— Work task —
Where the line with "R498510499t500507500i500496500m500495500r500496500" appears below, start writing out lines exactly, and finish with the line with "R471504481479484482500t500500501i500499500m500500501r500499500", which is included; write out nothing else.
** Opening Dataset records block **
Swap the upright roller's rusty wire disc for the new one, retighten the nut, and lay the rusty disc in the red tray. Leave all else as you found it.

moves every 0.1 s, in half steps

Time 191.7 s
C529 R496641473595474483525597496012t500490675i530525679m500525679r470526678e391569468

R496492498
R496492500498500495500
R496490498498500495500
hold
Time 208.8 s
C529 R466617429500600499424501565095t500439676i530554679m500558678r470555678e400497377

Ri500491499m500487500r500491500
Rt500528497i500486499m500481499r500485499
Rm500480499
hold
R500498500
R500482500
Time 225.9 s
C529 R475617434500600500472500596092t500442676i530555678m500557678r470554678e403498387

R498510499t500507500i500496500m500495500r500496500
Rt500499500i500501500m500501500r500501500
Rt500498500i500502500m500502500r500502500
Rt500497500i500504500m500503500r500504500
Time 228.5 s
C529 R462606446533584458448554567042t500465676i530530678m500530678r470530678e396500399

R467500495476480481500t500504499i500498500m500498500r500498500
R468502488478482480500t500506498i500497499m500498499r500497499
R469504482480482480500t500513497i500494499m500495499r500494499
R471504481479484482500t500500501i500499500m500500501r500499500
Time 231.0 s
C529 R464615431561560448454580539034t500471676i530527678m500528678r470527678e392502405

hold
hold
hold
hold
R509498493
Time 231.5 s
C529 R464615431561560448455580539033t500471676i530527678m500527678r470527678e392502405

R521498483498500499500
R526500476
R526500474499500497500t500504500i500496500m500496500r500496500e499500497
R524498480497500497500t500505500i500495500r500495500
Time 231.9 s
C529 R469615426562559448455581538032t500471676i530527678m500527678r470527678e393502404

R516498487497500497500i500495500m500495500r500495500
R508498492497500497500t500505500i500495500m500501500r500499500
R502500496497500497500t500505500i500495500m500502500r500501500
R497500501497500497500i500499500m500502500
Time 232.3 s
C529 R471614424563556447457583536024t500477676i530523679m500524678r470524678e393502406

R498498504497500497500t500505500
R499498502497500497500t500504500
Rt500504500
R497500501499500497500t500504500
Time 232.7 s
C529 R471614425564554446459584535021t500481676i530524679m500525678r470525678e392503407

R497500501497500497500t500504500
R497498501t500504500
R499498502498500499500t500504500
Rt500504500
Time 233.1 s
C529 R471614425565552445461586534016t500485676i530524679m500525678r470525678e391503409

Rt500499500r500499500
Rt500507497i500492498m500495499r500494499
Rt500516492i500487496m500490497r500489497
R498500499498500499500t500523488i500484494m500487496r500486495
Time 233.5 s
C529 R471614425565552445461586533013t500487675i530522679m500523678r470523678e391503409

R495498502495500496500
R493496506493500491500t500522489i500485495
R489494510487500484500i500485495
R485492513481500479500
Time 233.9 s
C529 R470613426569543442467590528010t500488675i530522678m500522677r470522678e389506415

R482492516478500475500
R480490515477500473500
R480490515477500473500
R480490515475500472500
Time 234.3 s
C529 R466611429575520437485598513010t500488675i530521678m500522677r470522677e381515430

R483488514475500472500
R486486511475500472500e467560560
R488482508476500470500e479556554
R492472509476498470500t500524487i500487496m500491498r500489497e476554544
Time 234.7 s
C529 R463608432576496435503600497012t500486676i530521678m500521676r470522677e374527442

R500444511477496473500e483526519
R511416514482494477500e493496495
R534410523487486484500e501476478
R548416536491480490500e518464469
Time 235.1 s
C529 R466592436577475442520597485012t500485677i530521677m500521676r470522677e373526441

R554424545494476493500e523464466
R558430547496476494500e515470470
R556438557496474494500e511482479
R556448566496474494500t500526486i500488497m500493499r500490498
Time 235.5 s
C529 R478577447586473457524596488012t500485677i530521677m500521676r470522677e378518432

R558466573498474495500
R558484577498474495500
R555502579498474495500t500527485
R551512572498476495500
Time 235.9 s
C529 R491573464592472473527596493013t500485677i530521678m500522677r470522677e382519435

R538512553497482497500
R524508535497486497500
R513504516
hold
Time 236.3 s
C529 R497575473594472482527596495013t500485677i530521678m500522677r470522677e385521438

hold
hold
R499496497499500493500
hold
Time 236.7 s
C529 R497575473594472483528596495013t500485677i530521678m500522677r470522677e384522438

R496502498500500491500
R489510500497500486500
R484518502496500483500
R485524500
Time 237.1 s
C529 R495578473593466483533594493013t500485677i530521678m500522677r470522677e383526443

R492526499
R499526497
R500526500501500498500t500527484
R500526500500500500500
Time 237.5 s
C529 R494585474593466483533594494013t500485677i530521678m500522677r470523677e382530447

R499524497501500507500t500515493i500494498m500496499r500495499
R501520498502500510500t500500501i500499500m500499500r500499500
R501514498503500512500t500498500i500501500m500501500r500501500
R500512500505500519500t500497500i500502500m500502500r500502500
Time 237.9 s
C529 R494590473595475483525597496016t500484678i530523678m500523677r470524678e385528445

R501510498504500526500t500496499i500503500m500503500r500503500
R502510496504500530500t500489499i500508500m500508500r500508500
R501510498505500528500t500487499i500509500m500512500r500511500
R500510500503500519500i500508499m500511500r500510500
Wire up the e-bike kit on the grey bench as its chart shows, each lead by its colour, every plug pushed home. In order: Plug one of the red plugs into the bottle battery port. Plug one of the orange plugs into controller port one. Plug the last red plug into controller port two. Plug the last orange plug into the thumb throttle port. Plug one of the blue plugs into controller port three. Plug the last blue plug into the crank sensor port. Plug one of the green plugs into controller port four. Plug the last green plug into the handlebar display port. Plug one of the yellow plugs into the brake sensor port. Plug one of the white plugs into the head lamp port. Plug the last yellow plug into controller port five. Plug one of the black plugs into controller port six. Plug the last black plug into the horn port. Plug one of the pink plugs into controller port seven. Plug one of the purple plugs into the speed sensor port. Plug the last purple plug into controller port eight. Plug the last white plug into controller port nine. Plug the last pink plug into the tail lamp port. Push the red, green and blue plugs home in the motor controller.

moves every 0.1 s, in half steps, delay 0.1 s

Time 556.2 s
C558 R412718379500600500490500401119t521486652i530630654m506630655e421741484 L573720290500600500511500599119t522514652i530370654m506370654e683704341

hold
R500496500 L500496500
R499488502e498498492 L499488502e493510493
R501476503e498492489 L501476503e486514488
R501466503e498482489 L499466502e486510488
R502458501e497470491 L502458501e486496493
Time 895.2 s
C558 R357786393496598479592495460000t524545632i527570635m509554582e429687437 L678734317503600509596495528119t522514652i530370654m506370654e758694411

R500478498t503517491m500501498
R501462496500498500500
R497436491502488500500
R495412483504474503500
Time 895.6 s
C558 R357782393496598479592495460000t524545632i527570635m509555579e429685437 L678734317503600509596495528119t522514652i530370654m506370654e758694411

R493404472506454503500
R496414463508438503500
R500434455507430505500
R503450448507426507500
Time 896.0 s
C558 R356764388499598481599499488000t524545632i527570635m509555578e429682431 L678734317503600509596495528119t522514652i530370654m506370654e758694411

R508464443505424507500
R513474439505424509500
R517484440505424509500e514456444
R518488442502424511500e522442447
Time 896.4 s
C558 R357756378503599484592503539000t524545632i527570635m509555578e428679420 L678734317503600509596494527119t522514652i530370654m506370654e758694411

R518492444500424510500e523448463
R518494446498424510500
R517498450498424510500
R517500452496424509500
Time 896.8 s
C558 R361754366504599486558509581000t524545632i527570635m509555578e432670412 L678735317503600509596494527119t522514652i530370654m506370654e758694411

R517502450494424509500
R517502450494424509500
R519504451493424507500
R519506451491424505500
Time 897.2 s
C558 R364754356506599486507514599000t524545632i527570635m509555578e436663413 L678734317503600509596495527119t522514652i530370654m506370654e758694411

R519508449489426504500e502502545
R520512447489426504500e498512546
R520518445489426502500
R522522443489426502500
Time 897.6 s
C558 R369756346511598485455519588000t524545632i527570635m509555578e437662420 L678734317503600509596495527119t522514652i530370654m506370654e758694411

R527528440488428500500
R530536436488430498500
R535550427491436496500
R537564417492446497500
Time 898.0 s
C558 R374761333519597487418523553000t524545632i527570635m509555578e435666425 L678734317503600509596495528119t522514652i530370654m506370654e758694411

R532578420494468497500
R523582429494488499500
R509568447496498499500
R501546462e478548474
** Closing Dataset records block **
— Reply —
R498510499t500507500i500496500m500495500r500496500
Rt500499500i500501500m500501500r500501500
Rt500498500i500502500m500502500r500502500
Rt500497500i500504500m500503500r500504500
Time 228.5 s
C529 R462606446533584458448554567042t500465676i530530678m500530678r470530678e396500399

R467500495476480481500t500504499i500498500m500498500r500498500
R468502488478482480500t500506498i500497499m500498499r500497499
R469504482480482480500t500513497i500494499m500495499r500494499
R471504481479484482500t500500501i500499500m500500501r500499500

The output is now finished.